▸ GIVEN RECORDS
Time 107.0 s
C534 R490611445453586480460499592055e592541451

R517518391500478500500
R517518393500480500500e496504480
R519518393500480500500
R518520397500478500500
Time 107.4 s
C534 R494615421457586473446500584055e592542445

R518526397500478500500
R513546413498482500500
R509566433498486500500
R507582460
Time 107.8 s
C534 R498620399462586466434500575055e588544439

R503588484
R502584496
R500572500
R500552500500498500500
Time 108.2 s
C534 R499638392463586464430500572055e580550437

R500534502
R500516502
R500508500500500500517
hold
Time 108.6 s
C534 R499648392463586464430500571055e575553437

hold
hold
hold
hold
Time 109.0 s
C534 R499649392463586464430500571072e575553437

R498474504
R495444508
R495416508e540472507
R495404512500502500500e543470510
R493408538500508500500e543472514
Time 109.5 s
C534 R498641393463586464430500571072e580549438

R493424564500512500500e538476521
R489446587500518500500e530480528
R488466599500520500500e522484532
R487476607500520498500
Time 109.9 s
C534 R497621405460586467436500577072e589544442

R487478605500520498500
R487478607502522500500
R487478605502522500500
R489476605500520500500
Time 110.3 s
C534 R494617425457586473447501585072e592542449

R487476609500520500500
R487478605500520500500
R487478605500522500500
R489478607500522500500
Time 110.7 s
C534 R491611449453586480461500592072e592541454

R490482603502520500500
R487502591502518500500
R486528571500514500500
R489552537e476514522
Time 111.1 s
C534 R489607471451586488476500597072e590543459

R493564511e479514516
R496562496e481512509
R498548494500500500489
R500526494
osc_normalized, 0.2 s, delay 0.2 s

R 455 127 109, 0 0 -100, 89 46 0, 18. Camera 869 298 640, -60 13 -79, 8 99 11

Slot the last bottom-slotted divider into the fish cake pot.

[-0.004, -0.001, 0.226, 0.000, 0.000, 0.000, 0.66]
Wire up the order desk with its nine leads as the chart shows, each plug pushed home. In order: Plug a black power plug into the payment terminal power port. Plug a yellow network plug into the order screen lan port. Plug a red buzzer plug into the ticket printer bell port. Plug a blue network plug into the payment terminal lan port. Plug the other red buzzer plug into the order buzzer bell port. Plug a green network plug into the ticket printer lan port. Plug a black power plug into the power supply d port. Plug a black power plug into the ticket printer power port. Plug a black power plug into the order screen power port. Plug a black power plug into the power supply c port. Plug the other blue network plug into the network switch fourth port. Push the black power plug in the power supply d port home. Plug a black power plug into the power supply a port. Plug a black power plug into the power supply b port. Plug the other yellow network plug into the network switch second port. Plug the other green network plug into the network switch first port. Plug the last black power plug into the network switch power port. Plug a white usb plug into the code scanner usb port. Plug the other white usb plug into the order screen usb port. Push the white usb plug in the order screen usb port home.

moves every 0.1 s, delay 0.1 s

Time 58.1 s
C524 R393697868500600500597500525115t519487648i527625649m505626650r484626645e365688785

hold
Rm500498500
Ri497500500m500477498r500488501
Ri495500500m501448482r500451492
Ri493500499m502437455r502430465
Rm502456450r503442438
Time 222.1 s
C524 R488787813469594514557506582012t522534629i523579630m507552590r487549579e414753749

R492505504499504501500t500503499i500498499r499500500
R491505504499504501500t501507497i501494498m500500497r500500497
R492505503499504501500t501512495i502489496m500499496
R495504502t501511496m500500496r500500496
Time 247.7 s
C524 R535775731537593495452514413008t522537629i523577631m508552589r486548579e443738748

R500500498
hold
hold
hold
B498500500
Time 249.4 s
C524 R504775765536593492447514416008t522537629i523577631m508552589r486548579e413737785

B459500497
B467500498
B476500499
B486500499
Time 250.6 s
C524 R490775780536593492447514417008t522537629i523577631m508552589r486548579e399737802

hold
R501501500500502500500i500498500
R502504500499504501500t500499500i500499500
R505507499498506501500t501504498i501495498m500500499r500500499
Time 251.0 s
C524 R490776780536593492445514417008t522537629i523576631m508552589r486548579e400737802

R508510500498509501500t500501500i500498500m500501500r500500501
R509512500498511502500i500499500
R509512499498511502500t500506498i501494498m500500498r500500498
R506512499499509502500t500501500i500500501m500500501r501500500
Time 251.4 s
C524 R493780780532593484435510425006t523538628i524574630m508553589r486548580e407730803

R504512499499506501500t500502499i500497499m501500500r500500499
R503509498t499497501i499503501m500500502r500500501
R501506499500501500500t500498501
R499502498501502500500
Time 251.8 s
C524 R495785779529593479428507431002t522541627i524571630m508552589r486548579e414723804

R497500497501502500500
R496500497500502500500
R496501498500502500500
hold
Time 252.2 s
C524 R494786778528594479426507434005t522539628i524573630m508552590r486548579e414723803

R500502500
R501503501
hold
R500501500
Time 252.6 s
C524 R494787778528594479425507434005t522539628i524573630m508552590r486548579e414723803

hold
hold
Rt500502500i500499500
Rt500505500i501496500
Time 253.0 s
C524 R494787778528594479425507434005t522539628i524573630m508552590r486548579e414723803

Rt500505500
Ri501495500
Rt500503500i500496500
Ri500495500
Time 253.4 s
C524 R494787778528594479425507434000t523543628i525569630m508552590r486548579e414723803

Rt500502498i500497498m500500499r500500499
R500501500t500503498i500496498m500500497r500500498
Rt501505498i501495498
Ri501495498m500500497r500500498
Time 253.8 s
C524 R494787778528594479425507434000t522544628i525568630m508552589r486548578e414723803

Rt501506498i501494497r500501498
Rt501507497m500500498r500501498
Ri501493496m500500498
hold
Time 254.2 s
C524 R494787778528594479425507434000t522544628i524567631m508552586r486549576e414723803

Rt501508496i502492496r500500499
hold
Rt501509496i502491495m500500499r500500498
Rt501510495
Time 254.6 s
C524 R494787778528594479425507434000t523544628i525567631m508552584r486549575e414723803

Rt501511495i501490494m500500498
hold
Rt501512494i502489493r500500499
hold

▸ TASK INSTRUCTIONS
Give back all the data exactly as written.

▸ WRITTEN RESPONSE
Time 107.0 s
C534 R490611445453586480460499592055e592541451

R517518391500478500500
R517518393500480500500e496504480
R519518393500480500500
R518520397500478500500
Time 107.4 s
C534 R494615421457586473446500584055e592542445

R518526397500478500500
R513546413498482500500
R509566433498486500500
R507582460
Time 107.8 s
C534 R498620399462586466434500575055e588544439

R503588484
R502584496
R500572500
R500552500500498500500
Time 108.2 s
C534 R499638392463586464430500572055e580550437

R500534502
R500516502
R500508500500500500517
hold
Time 108.6 s
C534 R499648392463586464430500571055e575553437

hold
hold
hold
hold
Time 109.0 s
C534 R499649392463586464430500571072e575553437

R498474504
R495444508
R495416508e540472507
R495404512500502500500e543470510
R493408538500508500500e543472514
Time 109.5 s
C534 R498641393463586464430500571072e580549438

R493424564500512500500e538476521
R489446587500518500500e530480528
R488466599500520500500e522484532
R487476607500520498500
Time 109.9 s
C534 R497621405460586467436500577072e589544442

R487478605500520498500
R487478607502522500500
R487478605502522500500
R489476605500520500500
Time 110.3 s
C534 R494617425457586473447501585072e592542449

R487476609500520500500
R487478605500520500500
R487478605500522500500
R489478607500522500500
Time 110.7 s
C534 R491611449453586480461500592072e592541454

R490482603502520500500
R487502591502518500500
R486528571500514500500
R489552537e476514522
Time 111.1 s
C534 R489607471451586488476500597072e590543459

R493564511e479514516
R496562496e481512509
R498548494500500500489
R500526494
osc_normalized, 0.2 s, delay 0.2 s

R 455 127 109, 0 0 -100, 89 46 0, 18. Camera 869 298 640, -60 13 -79, 8 99 11

Slot the last bottom-slotted divider into the fish cake pot.

[-0.004, -0.001, 0.226, 0.000, 0.000, 0.000, 0.66]
Wire up the order desk with its nine leads as the chart shows, each plug pushed home. In order: Plug a black power plug into the payment terminal power port. Plug a yellow network plug into the order screen lan port. Plug a red buzzer plug into the ticket printer bell port. Plug a blue network plug into the payment terminal lan port. Plug the other red buzzer plug into the order buzzer bell port. Plug a green network plug into the ticket printer lan port. Plug a black power plug into the power supply d port. Plug a black power plug into the ticket printer power port. Plug a black power plug into the order screen power port. Plug a black power plug into the power supply c port. Plug the other blue network plug into the network switch fourth port. Push the black power plug in the power supply d port home. Plug a black power plug into the power supply a port. Plug a black power plug into the power supply b port. Plug the other yellow network plug into the network switch second port. Plug the other green network plug into the network switch first port. Plug the last black power plug into the network switch power port. Plug a white usb plug into the code scanner usb port. Plug the other white usb plug into the order screen usb port. Push the white usb plug in the order screen usb port home.

moves every 0.1 s, delay 0.1 s

Time 58.1 s
C524 R393697868500600500597500525115t519487648i527625649m505626650r484626645e365688785

hold
Rm500498500
Ri497500500m500477498r500488501
Ri495500500m501448482r500451492
Ri493500499m502437455r502430465
Rm502456450r503442438
Time 222.1 s
C524 R488787813469594514557506582012t522534629i523579630m507552590r487549579e414753749

R492505504499504501500t500503499i500498499r499500500
R491505504499504501500t501507497i501494498m500500497r500500497
R492505503499504501500t501512495i502489496m500499496
R495504502t501511496m500500496r500500496
Time 247.7 s
C524 R535775731537593495452514413008t522537629i523577631m508552589r486548579e443738748

R500500498
hold
hold
hold
B498500500
Time 249.4 s
C524 R504775765536593492447514416008t522537629i523577631m508552589r486548579e413737785

B459500497
B467500498
B476500499
B486500499
Time 250.6 s
C524 R490775780536593492447514417008t522537629i523577631m508552589r486548579e399737802

hold
R501501500500502500500i500498500
R502504500499504501500t500499500i500499500
R505507499498506501500t501504498i501495498m500500499r500500499
Time 251.0 s
C524 R490776780536593492445514417008t522537629i523576631m508552589r486548579e400737802

R508510500498509501500t500501500i500498500m500501500r500500501
R509512500498511502500i500499500
R509512499498511502500t500506498i501494498m500500498r500500498
R506512499499509502500t500501500i500500501m500500501r501500500
Time 251.4 s
C524 R493780780532593484435510425006t523538628i524574630m508553589r486548580e407730803

R504512499499506501500t500502499i500497499m501500500r500500499
R503509498t499497501i499503501m500500502r500500501
R501506499500501500500t500498501
R499502498501502500500
Time 251.8 s
C524 R495785779529593479428507431002t522541627i524571630m508552589r486548579e414723804

R497500497501502500500
R496500497500502500500
R496501498500502500500
hold
Time 252.2 s
C524 R494786778528594479426507434005t522539628i524573630m508552590r486548579e414723803

R500502500
R501503501
hold
R500501500
Time 252.6 s
C524 R494787778528594479425507434005t522539628i524573630m508552590r486548579e414723803

hold
hold
Rt500502500i500499500
Rt500505500i501496500
Time 253.0 s
C524 R494787778528594479425507434005t522539628i524573630m508552590r486548579e414723803

Rt500505500
Ri501495500
Rt500503500i500496500
Ri500495500
Time 253.4 s
C524 R494787778528594479425507434000t523543628i525569630m508552590r486548579e414723803

Rt500502498i500497498m500500499r500500499
R500501500t500503498i500496498m500500497r500500498
Rt501505498i501495498
Ri501495498m500500497r500500498
Time 253.8 s
C524 R494787778528594479425507434000t522544628i525568630m508552589r486548578e414723803

Rt501506498i501494497r500501498
Rt501507497m500500498r500501498
Ri501493496m500500498
hold
Time 254.2 s
C524 R494787778528594479425507434000t522544628i524567631m508552586r486549576e414723803

Rt501508496i502492496r500500499
hold
Rt501509496i502491495m500500499r500500498
Rt501510495
Time 254.6 s
C524 R494787778528594479425507434000t523544628i525567631m508552584r486549575e414723803

Rt501511495i501490494m500500498
hold
Rt501512494i502489493r500500499
hold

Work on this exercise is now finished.